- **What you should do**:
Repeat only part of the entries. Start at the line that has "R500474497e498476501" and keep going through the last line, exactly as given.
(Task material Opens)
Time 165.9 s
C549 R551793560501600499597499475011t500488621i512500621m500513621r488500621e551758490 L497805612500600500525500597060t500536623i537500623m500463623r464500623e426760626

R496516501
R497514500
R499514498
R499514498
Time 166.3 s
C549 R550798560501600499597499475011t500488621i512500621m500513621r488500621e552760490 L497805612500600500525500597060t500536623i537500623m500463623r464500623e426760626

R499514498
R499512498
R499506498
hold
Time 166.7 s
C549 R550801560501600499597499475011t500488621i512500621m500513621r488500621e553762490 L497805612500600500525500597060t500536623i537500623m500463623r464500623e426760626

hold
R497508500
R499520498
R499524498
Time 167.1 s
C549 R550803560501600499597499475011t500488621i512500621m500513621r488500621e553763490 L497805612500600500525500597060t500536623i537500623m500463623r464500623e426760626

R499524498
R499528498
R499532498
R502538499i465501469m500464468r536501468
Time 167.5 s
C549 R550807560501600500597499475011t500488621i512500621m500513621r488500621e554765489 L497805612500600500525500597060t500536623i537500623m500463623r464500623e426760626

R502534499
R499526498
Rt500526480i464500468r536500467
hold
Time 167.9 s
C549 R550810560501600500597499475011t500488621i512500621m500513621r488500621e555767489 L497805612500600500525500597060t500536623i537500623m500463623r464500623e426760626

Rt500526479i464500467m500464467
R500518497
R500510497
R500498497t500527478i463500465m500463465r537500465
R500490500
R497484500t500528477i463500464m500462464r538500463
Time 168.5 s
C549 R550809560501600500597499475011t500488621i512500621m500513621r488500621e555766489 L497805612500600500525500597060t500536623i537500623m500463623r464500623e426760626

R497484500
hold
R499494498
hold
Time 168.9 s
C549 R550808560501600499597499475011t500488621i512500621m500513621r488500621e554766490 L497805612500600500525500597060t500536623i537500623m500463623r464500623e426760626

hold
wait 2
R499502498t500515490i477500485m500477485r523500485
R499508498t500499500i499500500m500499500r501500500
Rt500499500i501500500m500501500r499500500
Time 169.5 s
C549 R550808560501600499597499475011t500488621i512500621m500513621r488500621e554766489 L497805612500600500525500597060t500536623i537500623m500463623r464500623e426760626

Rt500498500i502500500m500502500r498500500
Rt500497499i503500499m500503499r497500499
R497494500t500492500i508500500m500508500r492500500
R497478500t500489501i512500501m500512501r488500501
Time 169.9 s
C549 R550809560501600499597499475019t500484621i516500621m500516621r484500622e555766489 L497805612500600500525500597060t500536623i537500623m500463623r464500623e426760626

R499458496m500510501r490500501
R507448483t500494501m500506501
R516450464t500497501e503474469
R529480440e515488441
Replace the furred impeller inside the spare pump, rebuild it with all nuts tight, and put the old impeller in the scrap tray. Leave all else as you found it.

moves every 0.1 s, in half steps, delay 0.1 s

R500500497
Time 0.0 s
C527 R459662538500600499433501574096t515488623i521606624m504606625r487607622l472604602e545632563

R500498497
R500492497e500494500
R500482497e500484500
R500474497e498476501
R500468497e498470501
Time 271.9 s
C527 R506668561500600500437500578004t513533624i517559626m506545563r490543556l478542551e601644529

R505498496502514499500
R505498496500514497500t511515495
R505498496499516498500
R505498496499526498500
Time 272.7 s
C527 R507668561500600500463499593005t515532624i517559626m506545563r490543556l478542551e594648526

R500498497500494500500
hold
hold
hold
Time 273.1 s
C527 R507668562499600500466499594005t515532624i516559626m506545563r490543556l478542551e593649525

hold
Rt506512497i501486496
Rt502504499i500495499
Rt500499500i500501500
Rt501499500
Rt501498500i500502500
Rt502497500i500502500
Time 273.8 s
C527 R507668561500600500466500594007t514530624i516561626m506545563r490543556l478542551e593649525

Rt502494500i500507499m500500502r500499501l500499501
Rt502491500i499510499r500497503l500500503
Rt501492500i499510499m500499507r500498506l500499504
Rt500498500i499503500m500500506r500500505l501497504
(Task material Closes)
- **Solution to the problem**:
R500474497e498476501
R500468497e498470501
Time 271.9 s
C527 R506668561500600500437500578004t513533624i517559626m506545563r490543556l478542551e601644529

R505498496502514499500
R505498496500514497500t511515495
R505498496499516498500
R505498496499526498500
Time 272.7 s
C527 R507668561500600500463499593005t515532624i517559626m506545563r490543556l478542551e594648526

R500498497500494500500
hold
hold
hold
Time 273.1 s
C527 R507668562499600500466499594005t515532624i516559626m506545563r490543556l478542551e593649525

hold
Rt506512497i501486496
Rt502504499i500495499
Rt500499500i500501500
Rt501499500
Rt501498500i500502500
Rt502497500i500502500
Time 273.8 s
C527 R507668561500600500466500594007t514530624i516561626m506545563r490543556l478542551e593649525

Rt502494500i500507499m500500502r500499501l500499501
Rt502491500i499510499r500497503l500500503
Rt501492500i499510499m500499507r500498506l500499504
Rt500498500i499503500m500500506r500500505l501497504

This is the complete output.